Request By:
Mr. Melvin C. Miller
1752 Waddy Road
Lawrenceburg, Kentucky 40342
Opinion
Opinion By: Frederic J. Cowan, Attorney General; Anne E. Keating, Assistant Attorney General
In your letter to this Office, you requested an Opinion interpreting KRS 164.2842, entitled Free tuition at state-supported school for widow, widower, or child of police officer, firefighter, or volunteer firefighter permanently and totally disabled in line of duty. Your question concerns the eligibility of the spouse, or any child of a disabled law enforcement officer, firefighter, or volunteer firefighter for free tuition.
You note that KRS 164.2842, unlike KRS 164.2841, does not include language making eligibility for benefits to the spouse and any child of a firefighter or volunteer firefighter contingent on occurrence of disability of the officer as of a particular date. KRS 164.2841, which, generally, provides free tuition at state-supported schools for survivors of officers who are killed while in active service, expressly applies to officers who die on October 1, 1989 or thereafter.
You ask, in particular, when the spouse and any child of a law-enforcement officer, firefighter, or of a volunteer firefighter who is permanently and totally disabled, would qualify for free tuition. You enclose a copy of the June, 1991 edition of Quarterly Dispatch, a newsletter for members of the policemen's and Fire Fighters' Retirement fund which states, in part:
Free tuition is available at state supported educational institutions to widows, widowers or dependents of firefighters or police officer killed or permanently disabled in the line of duty.
This applies to families of persons killed or disabled on or after October 1, 1989. Children cannot be past age 23 to receive this benefit.
The issue that you raise concerns whether eligibility for free tuition under KRS 164.2842 may be based on disability incurred prior to as well as after the date mentioned in the newsletter, October 1, 1987.
It is the Opinion of this Office that as of the effective date of the amendment to KRS 164.2841, on July 13, 1991, the spouse or any child of a permanently and totally disabled law enforcement officer, firefighter or volunteer firefighter became eligible for free tuition at state-supported schools, regardlesss of when the disability occurred.
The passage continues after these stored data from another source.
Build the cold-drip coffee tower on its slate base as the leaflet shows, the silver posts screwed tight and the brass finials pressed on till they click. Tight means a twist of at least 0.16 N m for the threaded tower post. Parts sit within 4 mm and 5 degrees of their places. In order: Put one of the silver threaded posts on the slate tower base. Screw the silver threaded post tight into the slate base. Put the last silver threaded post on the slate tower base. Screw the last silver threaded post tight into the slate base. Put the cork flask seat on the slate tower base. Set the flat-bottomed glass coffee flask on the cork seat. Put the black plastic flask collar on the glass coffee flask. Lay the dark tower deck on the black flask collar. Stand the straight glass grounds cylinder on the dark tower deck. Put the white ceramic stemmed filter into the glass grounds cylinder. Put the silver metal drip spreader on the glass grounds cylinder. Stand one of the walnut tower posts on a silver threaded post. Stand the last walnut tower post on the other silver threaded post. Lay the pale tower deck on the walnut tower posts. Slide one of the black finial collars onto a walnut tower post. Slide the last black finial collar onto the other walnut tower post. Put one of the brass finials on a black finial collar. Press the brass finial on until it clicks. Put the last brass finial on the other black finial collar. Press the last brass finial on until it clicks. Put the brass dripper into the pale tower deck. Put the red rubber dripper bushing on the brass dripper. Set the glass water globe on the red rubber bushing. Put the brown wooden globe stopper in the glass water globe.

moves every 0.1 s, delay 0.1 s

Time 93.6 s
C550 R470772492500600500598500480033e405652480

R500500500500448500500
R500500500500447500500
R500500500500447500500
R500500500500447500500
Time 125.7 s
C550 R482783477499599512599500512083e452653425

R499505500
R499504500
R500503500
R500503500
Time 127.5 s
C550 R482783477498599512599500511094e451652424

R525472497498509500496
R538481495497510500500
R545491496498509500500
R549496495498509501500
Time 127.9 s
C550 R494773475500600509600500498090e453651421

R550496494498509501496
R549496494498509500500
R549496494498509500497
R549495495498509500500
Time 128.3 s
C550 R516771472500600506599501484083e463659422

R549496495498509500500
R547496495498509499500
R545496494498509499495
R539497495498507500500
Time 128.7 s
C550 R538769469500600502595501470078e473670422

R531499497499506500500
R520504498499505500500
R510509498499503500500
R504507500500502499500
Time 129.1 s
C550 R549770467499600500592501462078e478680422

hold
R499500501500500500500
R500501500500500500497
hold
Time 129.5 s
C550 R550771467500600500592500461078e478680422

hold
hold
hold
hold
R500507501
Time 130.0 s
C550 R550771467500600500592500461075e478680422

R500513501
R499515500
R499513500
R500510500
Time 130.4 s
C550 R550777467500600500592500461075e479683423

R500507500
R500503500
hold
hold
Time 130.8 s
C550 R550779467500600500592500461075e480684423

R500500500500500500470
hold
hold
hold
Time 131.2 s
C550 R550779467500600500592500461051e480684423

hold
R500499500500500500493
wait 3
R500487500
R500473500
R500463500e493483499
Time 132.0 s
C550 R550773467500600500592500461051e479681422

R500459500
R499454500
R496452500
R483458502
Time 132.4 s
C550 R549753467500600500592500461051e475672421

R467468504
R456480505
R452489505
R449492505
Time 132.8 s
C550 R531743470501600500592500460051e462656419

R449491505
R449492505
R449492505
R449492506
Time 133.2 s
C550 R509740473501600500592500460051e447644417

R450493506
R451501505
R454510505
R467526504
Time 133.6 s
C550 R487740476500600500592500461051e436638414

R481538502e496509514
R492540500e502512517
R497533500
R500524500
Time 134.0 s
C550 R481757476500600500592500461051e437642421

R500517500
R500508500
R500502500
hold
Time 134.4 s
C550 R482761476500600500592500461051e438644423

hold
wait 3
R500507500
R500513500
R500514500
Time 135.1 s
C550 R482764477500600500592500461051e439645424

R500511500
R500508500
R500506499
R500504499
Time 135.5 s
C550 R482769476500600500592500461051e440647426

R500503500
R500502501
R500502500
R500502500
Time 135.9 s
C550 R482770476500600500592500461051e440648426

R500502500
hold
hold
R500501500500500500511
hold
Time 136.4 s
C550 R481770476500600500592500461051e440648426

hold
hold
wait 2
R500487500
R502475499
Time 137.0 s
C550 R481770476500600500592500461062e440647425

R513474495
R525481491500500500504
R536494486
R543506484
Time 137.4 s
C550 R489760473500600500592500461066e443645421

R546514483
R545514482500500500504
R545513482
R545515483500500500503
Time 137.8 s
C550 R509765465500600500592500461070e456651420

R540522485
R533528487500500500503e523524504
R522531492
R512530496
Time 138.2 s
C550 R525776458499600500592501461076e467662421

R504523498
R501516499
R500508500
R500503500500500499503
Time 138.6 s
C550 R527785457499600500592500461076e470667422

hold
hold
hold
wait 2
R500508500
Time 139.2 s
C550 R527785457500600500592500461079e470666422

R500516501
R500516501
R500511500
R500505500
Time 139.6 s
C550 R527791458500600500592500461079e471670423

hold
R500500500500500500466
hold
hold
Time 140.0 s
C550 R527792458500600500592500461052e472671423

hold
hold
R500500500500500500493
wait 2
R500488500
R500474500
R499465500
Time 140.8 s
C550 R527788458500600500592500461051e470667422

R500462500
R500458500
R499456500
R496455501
As you point out, the General Assembly has not made eligibility for benefits contingent on the occurrence of disability of an officer as of a particular date. Therefore, the eligibility does not occur as of October 1, 1989, but on the effective date of the act.
Moreover, when KRS 164.2841 makes available benefits as of July 13, 1991, regardless of when the disability of the officer occurred, that is not a retroactive application of the statute, prohibited by KRS 446.080(3). It is well established in Kentucky that a statute is retroactive in effect only when it is applied to rights that were acquired prior to its enactment.
Dumesnil v. Reeves, 283 Ky. 563, 142 S.W.2d 132 (1940). In the case at hand, no rights to tuition existed prior to the enactment of the amendment to KRS 164.2842 which would be harmed or diminished by the act.
Therefore, as of July 13, 1991, the effective date of the amendment to KRS 164.2842, the spouse or any child of a law enforcement officer or firefighter who became disabled due to injury while in active service, or while in training for active service, became eligible for free tuition at state supported schools, assuming all other statutory criteria have been met.